林若風連忙跑上前去查看了一番,發現她右手上的傷口不知何時已經裂開,鮮血止不住的往外流。
他將傷口重新包紮了一遍後,雖然止住了鮮血,但他學過一些醫術,看她現在的臉色蒼白,額頭發燙,知道她的傷口恐怕已經被感染了,需要盡快治療。
他擦拭了一下額頭上泌處的冷汗,他幾天沒吃東西,又是連夜攀爬,已然沒有了什麼力氣,但他知道,李箐曼是因為她才受的傷,如果不盡快治療,很可能會加重並且。
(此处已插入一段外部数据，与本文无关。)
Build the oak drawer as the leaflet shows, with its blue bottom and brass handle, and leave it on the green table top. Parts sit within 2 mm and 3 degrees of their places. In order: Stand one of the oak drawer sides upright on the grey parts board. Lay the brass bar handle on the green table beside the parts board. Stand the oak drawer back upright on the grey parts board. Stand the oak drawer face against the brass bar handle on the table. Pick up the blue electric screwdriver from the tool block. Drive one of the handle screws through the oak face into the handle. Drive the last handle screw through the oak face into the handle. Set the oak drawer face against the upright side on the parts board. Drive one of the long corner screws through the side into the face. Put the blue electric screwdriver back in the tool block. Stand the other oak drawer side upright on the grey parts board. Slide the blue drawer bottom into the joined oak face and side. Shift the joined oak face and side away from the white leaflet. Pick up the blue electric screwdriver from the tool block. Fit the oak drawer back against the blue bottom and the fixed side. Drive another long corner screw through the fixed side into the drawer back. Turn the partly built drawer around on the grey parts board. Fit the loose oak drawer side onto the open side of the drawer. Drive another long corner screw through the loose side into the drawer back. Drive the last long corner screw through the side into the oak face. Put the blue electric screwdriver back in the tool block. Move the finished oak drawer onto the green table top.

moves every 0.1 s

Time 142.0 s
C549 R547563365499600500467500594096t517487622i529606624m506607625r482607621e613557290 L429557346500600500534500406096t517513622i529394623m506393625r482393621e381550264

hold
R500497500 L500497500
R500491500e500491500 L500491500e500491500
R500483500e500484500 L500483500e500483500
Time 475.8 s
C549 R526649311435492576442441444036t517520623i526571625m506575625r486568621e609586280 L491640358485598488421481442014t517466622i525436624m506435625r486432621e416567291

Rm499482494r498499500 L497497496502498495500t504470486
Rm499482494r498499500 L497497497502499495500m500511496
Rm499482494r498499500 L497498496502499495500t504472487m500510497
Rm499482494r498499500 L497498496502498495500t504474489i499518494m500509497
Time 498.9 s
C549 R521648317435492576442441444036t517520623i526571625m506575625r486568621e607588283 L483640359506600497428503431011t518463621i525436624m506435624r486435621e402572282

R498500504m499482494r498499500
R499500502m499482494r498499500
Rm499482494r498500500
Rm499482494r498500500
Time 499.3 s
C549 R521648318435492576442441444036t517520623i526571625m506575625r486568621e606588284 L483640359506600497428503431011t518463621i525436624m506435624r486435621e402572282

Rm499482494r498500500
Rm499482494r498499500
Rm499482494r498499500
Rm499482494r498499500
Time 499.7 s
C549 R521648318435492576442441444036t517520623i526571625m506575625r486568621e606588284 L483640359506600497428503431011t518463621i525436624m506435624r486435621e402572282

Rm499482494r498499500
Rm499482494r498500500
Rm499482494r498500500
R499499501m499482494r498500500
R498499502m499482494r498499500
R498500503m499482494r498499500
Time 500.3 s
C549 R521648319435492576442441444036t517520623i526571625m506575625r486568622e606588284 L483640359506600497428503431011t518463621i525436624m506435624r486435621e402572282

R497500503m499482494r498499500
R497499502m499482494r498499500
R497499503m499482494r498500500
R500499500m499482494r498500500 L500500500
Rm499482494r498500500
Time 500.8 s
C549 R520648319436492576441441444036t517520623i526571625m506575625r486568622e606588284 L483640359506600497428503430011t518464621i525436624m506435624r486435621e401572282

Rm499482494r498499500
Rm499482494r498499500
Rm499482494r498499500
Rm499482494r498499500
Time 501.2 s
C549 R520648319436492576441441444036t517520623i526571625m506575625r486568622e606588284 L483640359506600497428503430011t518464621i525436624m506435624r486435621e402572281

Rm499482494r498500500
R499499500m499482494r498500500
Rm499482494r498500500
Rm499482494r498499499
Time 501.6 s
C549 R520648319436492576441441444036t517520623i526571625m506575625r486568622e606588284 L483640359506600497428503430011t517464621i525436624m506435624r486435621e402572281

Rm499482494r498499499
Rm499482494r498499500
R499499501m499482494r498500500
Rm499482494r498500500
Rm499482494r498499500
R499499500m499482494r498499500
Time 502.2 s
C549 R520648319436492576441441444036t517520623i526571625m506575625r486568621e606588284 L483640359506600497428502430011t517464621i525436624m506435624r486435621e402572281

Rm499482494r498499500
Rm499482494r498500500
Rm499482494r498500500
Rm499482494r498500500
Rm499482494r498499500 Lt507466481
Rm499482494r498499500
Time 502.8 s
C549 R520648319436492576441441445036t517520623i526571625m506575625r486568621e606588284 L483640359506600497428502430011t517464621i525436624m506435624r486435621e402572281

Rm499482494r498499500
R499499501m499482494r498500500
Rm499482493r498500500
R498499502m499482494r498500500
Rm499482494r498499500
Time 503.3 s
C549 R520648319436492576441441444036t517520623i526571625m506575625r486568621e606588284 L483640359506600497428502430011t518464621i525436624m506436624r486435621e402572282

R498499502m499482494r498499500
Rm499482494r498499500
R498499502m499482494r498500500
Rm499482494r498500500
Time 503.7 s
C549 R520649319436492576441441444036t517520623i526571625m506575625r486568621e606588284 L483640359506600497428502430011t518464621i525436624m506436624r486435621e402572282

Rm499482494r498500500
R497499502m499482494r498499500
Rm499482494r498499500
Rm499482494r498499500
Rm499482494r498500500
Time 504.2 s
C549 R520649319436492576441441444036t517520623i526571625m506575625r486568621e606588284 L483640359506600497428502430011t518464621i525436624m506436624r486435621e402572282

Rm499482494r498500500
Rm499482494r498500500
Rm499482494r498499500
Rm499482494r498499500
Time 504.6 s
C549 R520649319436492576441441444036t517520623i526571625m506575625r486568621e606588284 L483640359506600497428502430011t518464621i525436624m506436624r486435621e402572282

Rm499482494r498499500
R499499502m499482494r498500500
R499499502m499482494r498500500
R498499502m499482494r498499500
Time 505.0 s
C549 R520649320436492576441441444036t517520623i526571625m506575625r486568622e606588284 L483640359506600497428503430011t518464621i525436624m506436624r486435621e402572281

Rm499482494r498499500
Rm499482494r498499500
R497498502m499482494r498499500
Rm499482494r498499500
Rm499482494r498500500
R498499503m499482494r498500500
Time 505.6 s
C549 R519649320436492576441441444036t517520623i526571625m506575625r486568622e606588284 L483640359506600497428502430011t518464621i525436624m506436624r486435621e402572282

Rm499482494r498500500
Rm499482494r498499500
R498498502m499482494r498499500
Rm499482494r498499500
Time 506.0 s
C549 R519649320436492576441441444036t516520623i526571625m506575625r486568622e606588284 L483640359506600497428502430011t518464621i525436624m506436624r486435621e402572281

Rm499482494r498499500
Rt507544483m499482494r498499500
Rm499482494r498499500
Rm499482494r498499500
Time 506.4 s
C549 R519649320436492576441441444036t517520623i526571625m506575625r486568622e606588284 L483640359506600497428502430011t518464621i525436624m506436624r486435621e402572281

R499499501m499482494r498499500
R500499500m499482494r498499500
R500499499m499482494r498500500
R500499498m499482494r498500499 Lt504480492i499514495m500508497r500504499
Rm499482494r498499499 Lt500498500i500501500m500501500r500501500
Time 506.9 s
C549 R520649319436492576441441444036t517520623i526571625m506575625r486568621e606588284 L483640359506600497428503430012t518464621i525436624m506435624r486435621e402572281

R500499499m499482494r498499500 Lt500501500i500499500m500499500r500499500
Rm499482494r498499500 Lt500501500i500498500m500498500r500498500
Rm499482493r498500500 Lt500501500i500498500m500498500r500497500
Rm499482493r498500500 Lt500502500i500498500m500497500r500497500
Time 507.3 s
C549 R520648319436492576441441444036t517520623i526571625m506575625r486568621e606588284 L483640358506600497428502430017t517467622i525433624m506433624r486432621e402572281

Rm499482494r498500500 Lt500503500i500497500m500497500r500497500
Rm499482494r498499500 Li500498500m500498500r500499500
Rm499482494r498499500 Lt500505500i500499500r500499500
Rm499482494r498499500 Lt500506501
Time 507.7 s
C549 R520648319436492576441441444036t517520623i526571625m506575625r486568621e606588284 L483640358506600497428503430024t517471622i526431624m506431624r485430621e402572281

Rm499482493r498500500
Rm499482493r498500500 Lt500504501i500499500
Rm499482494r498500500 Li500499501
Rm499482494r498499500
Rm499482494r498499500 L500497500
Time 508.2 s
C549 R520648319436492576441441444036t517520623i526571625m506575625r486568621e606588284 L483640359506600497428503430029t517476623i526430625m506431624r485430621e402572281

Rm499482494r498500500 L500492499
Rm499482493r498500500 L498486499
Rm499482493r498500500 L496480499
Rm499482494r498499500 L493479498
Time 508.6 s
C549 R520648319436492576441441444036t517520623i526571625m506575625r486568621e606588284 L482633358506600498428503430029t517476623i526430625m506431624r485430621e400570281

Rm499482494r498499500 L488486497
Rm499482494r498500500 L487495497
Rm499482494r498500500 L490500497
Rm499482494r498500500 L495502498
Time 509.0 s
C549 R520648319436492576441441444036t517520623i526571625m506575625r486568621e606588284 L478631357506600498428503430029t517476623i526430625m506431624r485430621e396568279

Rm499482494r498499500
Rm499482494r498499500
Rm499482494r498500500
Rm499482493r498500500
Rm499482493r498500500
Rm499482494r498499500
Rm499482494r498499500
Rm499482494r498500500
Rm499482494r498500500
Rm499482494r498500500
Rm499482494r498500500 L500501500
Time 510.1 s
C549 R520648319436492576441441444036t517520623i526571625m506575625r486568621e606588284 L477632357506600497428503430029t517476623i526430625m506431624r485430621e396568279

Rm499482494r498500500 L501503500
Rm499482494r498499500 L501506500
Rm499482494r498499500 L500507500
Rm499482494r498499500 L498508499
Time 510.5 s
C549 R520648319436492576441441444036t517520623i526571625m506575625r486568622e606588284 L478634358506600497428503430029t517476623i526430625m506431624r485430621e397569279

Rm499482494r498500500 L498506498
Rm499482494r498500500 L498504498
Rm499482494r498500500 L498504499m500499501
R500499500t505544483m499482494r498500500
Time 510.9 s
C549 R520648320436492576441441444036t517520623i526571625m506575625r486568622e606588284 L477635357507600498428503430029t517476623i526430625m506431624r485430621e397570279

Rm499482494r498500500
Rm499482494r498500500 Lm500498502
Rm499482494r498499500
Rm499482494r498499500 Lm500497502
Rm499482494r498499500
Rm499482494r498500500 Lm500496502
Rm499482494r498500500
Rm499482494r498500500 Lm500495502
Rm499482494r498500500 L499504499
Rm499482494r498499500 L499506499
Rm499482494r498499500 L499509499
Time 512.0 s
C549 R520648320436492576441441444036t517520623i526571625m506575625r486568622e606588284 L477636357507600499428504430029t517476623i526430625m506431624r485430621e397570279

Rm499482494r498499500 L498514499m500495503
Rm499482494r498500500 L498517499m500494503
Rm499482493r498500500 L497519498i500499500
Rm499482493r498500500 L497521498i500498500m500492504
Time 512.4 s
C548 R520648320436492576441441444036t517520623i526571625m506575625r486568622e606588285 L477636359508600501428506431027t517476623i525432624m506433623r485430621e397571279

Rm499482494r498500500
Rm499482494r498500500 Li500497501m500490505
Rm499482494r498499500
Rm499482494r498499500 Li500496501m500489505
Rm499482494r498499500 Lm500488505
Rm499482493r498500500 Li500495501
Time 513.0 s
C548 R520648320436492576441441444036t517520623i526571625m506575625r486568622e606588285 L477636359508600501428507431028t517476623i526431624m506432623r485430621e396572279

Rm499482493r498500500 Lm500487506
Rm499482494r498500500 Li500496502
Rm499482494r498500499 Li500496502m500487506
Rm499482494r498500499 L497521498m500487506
所以當下便一咬牙,背起李箐曼,奮不顧身地向醫務處跑去……
……
“喲,快瞧,那不是咱們記名弟子中的大美女李箐曼嗎?”
“是啊,她怎麼了?怎麼麵色那麼蒼白,背他的那個小子是誰啊?我怎麼從來沒見過啊?”
周圍的記名弟子每當三兩成群行走間看到林若風二人之時,都會一起竊竊私語一番,所說內容大概也都一致。
林若風對於這些閑言碎語並無任何理會,在前幾天許德誌引他去住處之時,曾介紹過醫務處在哪裏,所以當下隻是心急如焚的,徑直地向那裏跑去。
就當他眼看就快要抵達醫療處之時,忽然間有一群人擋住了他的去路。
其中為首的一名青年走過來,道:“小子,你是新來的吧?膽子不小啊?對我們的李大美女做了些什麼?還不快把她放下來。”
林若風的身體已經徹底吃不消了,他麵色難看的咽了口唾沫,他抹了一把額頭上泌處汗珠,喘著粗氣,道:“我是誰?小德子沒有告訴你們嗎?趕緊讓開!”
“小德子是誰?”青年眉頭一皺,道。
“就是那個管事的,叫什麼,什麼,許德誌?他也太不會辦事了,非要讓我如此高調的告訴你們所有人我是誰嗎?你們有什麼疑問就去問他吧,快點閃開!小爺我還忙著呢。”林若風臉上越發的不耐煩,說完便繼續向前走去。
聽到他竟然敢在這麼多人麵前,直呼許德誌為小德子,眾人都是一愣,因為許德誌雖說在那些內門弟子和長老麵前畢恭畢敬的,但在他們麵前可總是耀武揚威的,而且誰都不敢違抗他的命令,像林若風這樣口出狂言,直呼為小德子的,他們還是第一次見。
正在眾人猶豫再三之時,遠處一直盯著這裏的許德誌,搓著下巴,內心微動,心道:看來這小子還真的是有恃無恐啊,看他的樣子,明明已經這麼虛弱了,氣焰還是這麼囂張,就像長期囂張跋扈慣了一樣。
前兩天我還派眼線去盯著他,李箐曼的那一聲又惱又羞的嬌喝,今天他們又都是衣衫不整的從外麵回來了,看來這小子肯定對李箐曼做了些什麼,要知道李箐曼可是半隻腳踏入凝氣期一層的,這小子真是不簡單啊!
他想到這裏,連忙小跑著跑了過去,一臉笑容的道:“誤會誤會,這都是誤會啊!”
眾人一頭霧水的看著許德誌,隻見許德誌走到眾人身前後,立馬收回了笑容,雙手掐腰,一臉氣憤的生氣道:“你們這些人都圍在這裏幹什麼?是嫌工作少不成?還敢為難林大少爺。”